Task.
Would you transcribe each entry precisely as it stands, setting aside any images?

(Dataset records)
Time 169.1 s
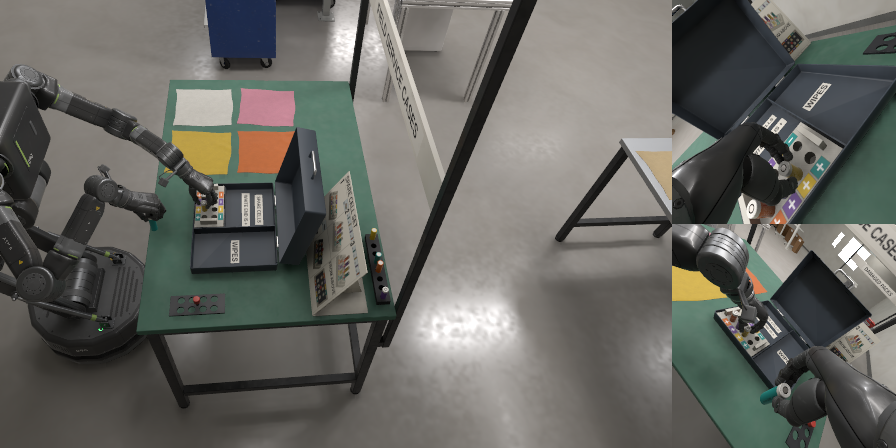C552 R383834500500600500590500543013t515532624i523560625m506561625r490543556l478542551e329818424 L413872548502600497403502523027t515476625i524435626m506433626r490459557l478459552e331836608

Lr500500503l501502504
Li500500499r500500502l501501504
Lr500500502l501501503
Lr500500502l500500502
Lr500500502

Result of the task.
Time 169.1 s
C552 R383834500500600500590500543013t515532624i523560625m506561625r490543556l478542551e329818424 L413872548502600497403502523027t515476625i524435626m506433626r490459557l478459552e331836608

Lr500500503l501502504
Li500500499r500500502l501501504
Lr500500502l501501503
Lr500500502l500500502
Lr500500502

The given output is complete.